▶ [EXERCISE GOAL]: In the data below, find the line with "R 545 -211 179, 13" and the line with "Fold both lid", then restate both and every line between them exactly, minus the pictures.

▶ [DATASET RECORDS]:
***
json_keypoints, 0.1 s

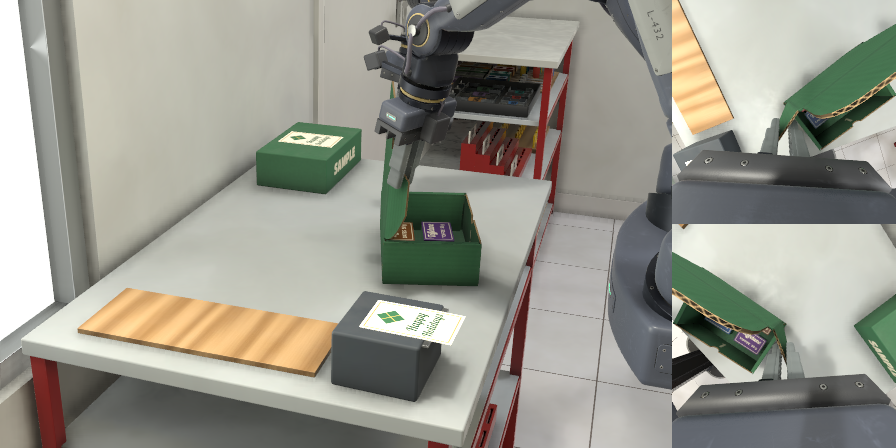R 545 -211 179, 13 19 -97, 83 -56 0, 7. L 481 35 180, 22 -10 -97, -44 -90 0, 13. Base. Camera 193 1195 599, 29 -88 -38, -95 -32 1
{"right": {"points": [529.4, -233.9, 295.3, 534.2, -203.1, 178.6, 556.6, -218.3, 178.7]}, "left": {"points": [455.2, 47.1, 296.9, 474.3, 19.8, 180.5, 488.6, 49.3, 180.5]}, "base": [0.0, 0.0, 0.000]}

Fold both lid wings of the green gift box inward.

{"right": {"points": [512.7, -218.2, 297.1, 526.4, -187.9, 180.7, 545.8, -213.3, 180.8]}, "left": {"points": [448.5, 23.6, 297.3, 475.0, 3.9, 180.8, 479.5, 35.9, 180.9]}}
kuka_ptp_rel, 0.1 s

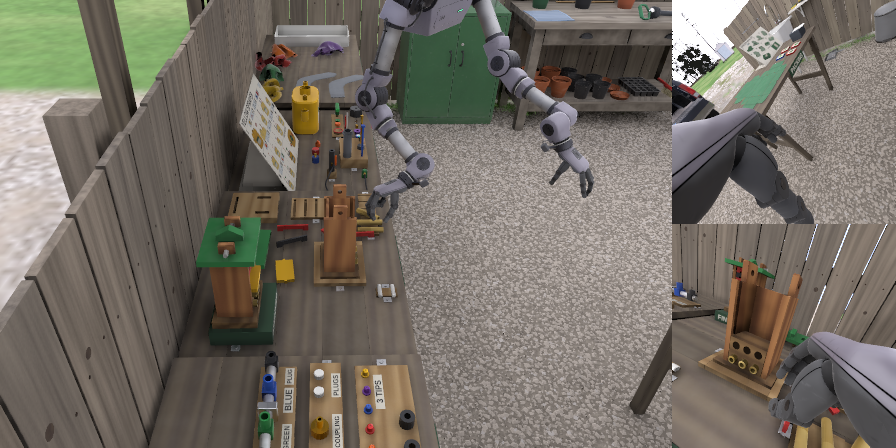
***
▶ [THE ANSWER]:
R 545 -211 179, 13 19 -97, 83 -56 0, 7. L 481 35 180, 22 -10 -97, -44 -90 0, 13. Base. Camera 193 1195 599, 29 -88 -38, -95 -32 1
{"right": {"points": [529.4, -233.9, 295.3, 534.2, -203.1, 178.6, 556.6, -218.3, 178.7]}, "left": {"points": [455.2, 47.1, 296.9, 474.3, 19.8, 180.5, 488.6, 49.3, 180.5]}, "base": [0.0, 0.0, 0.000]}

Fold both lid wings of the green gift box inward.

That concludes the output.